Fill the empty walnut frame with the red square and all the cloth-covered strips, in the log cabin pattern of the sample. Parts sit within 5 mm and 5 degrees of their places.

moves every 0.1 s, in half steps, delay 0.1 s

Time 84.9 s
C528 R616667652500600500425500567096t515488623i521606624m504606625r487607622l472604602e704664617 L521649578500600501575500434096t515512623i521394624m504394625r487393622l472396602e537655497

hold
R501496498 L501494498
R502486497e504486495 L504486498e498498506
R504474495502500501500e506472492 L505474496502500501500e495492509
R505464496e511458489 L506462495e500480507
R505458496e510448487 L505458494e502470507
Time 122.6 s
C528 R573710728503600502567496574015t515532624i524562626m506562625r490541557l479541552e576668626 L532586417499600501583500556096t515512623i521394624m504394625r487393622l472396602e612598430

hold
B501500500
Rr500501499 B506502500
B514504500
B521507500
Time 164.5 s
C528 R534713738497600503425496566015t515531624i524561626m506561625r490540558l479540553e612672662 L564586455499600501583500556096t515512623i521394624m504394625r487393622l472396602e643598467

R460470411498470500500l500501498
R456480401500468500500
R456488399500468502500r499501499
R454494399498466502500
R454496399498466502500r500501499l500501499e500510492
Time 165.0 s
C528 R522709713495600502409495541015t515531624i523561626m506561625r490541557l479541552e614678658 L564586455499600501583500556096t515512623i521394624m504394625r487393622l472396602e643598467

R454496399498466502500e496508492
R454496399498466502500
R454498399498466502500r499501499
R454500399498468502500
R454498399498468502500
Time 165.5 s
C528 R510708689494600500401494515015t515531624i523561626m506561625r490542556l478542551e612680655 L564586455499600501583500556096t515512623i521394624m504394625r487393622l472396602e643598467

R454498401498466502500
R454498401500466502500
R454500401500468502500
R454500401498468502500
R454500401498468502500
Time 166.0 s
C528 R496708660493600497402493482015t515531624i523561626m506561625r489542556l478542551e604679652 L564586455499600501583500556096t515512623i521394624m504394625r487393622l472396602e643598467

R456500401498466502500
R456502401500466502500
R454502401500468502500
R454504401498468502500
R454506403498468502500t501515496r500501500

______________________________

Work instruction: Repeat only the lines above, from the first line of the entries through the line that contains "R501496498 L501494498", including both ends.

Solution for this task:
Fill the empty walnut frame with the red square and all the cloth-covered strips, in the log cabin pattern of the sample. Parts sit within 5 mm and 5 degrees of their places.

moves every 0.1 s, in half steps, delay 0.1 s

Time 84.9 s
C528 R616667652500600500425500567096t515488623i521606624m504606625r487607622l472604602e704664617 L521649578500600501575500434096t515512623i521394624m504394625r487393622l472396602e537655497

hold
R501496498 L501494498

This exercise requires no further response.